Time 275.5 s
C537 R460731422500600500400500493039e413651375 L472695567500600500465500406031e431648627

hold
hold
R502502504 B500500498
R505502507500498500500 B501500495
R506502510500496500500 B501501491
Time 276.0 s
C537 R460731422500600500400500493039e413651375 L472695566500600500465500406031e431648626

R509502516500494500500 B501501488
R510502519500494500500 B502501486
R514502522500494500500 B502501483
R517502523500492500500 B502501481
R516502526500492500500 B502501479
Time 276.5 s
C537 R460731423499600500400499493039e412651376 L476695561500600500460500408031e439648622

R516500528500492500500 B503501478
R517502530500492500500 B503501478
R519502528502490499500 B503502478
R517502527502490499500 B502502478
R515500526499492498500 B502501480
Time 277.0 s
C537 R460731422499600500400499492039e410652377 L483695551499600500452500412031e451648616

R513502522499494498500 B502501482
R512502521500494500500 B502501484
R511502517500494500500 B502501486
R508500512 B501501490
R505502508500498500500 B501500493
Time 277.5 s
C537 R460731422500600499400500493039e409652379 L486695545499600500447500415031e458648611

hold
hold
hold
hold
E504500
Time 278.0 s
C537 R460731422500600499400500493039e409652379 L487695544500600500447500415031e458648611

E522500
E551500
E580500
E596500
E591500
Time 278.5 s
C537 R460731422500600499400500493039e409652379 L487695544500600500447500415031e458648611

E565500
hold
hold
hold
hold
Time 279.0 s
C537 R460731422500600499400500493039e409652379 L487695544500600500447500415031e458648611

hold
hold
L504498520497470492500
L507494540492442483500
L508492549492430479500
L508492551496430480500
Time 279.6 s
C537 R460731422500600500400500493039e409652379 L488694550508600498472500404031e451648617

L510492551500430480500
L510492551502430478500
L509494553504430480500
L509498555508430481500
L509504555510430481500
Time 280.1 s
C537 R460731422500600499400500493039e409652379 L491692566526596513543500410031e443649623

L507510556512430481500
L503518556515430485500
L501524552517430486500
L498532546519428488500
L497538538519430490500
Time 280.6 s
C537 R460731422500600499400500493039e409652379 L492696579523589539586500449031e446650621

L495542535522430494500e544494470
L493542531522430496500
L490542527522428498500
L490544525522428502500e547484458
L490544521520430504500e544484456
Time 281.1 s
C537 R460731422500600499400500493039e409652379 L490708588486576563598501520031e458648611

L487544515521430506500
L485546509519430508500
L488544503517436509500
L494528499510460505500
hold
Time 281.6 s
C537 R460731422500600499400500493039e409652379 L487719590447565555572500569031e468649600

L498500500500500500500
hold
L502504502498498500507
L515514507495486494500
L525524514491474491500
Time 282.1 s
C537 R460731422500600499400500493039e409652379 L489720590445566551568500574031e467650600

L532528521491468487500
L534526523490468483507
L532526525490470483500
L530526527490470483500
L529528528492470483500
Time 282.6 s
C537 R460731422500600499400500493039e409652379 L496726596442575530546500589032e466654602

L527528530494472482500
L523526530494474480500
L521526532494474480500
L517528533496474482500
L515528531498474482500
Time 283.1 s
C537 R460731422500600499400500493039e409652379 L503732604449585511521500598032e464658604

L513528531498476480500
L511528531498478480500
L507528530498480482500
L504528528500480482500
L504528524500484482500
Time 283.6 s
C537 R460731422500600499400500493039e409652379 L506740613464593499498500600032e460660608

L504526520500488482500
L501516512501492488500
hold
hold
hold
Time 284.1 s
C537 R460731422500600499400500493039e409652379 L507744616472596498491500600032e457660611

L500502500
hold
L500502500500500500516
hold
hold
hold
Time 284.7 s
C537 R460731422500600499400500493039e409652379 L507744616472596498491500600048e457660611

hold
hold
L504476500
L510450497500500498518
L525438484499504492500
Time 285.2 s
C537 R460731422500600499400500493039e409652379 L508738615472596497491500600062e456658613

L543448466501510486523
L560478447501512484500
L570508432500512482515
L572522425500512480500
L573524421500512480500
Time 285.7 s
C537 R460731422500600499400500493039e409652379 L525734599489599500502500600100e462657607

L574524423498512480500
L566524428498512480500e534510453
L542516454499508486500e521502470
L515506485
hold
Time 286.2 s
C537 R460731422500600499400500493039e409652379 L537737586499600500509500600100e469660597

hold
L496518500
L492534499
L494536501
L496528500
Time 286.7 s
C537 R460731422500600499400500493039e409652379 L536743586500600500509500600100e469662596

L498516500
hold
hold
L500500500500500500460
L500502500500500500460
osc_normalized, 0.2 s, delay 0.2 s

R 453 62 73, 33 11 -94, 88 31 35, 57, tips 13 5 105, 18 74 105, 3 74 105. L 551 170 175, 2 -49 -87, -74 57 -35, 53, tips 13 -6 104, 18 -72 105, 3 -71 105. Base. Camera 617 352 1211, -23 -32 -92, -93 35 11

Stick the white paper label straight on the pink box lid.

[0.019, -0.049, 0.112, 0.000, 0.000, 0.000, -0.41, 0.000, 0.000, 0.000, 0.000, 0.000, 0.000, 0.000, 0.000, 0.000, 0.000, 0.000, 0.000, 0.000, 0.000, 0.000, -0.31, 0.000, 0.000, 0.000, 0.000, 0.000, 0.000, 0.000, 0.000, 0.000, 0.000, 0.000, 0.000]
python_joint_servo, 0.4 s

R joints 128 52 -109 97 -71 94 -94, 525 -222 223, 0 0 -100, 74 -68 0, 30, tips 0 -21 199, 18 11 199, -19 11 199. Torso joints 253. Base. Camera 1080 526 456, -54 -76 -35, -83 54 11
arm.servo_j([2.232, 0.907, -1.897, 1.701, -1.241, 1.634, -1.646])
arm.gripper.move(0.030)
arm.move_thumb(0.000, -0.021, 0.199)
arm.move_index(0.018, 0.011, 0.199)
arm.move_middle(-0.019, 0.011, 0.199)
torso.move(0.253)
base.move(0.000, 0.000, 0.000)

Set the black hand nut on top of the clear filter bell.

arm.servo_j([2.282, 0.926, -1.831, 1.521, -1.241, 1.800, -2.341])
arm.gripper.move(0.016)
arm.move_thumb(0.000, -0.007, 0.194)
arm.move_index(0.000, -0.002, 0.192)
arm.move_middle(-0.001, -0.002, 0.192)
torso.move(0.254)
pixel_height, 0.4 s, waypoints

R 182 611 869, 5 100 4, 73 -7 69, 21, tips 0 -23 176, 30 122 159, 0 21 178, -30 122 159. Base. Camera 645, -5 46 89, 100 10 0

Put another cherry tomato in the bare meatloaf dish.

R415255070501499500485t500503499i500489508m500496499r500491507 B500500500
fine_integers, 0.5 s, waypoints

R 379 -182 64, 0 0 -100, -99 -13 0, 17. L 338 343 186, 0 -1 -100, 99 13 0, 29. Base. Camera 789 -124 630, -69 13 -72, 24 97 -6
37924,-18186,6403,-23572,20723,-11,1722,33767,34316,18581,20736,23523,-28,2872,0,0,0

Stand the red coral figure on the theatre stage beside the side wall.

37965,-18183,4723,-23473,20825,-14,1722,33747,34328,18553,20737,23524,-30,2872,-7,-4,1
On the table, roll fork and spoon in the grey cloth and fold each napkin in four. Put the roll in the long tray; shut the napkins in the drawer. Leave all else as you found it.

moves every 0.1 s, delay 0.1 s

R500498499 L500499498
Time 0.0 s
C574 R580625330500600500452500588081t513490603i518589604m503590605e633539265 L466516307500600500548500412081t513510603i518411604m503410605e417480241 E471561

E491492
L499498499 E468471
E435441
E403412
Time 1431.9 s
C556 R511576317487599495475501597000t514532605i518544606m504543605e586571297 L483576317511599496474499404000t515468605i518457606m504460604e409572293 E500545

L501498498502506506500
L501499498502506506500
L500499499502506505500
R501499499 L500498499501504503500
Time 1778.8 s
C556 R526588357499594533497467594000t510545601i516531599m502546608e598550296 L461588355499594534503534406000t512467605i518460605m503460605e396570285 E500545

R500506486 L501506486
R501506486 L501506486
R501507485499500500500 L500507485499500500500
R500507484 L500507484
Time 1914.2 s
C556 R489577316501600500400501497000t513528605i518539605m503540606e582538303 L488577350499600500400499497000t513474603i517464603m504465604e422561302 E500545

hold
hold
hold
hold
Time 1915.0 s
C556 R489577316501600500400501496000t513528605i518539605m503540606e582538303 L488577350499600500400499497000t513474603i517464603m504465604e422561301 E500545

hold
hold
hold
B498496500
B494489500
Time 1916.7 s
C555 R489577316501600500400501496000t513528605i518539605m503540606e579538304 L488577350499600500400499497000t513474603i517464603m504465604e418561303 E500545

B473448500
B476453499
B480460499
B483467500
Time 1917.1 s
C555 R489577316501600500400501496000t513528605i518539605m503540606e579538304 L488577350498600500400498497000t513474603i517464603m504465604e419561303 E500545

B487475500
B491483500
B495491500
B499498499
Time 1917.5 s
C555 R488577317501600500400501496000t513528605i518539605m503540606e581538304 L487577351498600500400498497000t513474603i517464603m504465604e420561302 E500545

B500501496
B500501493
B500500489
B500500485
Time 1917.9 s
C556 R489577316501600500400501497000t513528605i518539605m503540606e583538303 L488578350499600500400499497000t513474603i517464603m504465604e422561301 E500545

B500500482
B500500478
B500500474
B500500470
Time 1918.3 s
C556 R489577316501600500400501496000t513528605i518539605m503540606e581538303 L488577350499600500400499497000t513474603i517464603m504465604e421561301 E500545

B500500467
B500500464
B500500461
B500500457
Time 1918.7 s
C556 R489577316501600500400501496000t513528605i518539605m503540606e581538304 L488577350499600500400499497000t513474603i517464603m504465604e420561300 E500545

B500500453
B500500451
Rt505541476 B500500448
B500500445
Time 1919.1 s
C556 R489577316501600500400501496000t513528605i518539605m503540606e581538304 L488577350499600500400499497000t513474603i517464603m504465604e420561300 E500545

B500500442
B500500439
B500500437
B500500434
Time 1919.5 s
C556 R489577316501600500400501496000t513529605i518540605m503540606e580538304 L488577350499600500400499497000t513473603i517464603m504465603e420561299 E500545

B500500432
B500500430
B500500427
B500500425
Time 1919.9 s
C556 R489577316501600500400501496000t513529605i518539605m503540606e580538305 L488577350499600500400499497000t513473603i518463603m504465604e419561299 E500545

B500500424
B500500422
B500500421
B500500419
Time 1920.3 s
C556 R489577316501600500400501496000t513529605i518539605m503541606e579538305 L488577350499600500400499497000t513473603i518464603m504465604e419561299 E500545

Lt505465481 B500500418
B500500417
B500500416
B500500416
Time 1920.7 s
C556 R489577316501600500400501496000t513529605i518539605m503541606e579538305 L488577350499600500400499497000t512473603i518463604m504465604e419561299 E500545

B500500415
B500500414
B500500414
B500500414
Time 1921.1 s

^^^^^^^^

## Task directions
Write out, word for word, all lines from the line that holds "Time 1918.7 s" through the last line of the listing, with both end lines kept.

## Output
Time 1918.7 s
C556 R489577316501600500400501496000t513528605i518539605m503540606e581538304 L488577350499600500400499497000t513474603i517464603m504465604e420561300 E500545

B500500453
B500500451
Rt505541476 B500500448
B500500445
Time 1919.1 s
C556 R489577316501600500400501496000t513528605i518539605m503540606e581538304 L488577350499600500400499497000t513474603i517464603m504465604e420561300 E500545

B500500442
B500500439
B500500437
B500500434
Time 1919.5 s
C556 R489577316501600500400501496000t513529605i518540605m503540606e580538304 L488577350499600500400499497000t513473603i517464603m504465603e420561299 E500545

B500500432
B500500430
B500500427
B500500425
Time 1919.9 s
C556 R489577316501600500400501496000t513529605i518539605m503540606e580538305 L488577350499600500400499497000t513473603i518463603m504465604e419561299 E500545

B500500424
B500500422
B500500421
B500500419
Time 1920.3 s
C556 R489577316501600500400501496000t513529605i518539605m503541606e579538305 L488577350499600500400499497000t513473603i518464603m504465604e419561299 E500545

Lt505465481 B500500418
B500500417
B500500416
B500500416
Time 1920.7 s
C556 R489577316501600500400501496000t513529605i518539605m503541606e579538305 L488577350499600500400499497000t512473603i518463604m504465604e419561299 E500545

B500500415
B500500414
B500500414
B500500414
Time 1921.1 s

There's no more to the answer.